Paris - French oil company Total says it expects 2015 profits to plunge by more than 20% from a year earlier because of falling oil prices.
Total chief Patrick Pouyanne said that Total's earnings were supported by its transformation, refining and distribution activities.
"We're present all along the chain," he said.
"But at the same time our profits are falling.
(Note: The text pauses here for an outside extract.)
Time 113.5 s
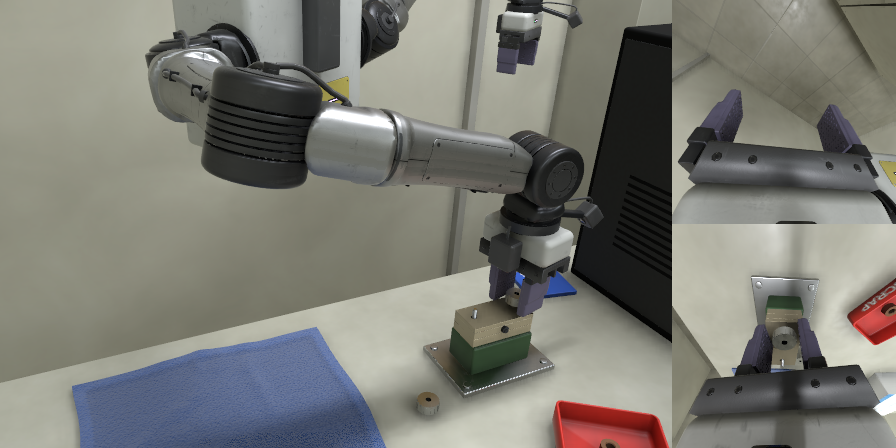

They will be down a bit more than 20% in 2015 because the oil price fell by 50%."
Total officials said Pouyanne's remarks were based on results for the first nine months of 2015, but that the full-year results were headed for a similar drop, as predicted by analysts.
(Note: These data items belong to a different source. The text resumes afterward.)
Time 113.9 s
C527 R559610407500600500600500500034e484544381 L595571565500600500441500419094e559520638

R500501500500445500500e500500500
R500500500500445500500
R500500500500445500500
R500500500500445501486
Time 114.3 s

Total in September announced cuts in spending and investment, citing the weak oil price.
It expects to invest between $20bn and $21bn this year and $17bn to $19bn in 2017, against $23bn to $24bn in 2015.
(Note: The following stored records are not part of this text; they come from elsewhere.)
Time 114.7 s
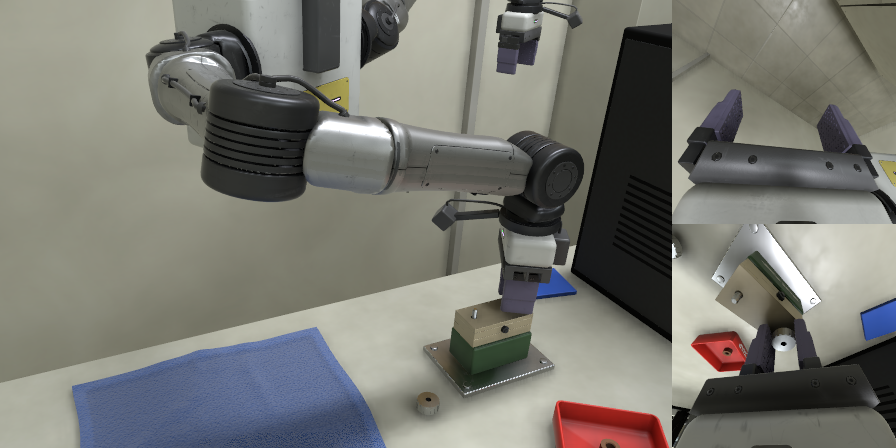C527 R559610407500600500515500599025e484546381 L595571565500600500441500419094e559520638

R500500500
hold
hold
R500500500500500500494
Operating costs are to be cut by $3bn and Total wants to sell $10bn worth of assets as well as cut its payroll by 2 000 out of 100 000 employees, it said.
Global economy
The figures co-incided with a warning by the International Monetary Fund that the sharp collapse in the oil price was proving more of a drag on the global economy than a stimulus.
The financial strains on exporters and the deep investment cutbacks in the industry are more than offsetting the expected gains from cheap oil enjoyed by key importers like Japan and the United States, the IMF said.
Low oil prices, while hurting both oil producers and oil companies, can often be positive for consumers and non-oil corporates and global growth.
The oil price this week hit 12-year lows and is currently trading at or below $29 per barrel.
Fears over China and the global economy on top of a persistent supply glut have sparked a dizzying fall in oil prices which have been compounded by the recent return of major oil exporter Iran's return to the market.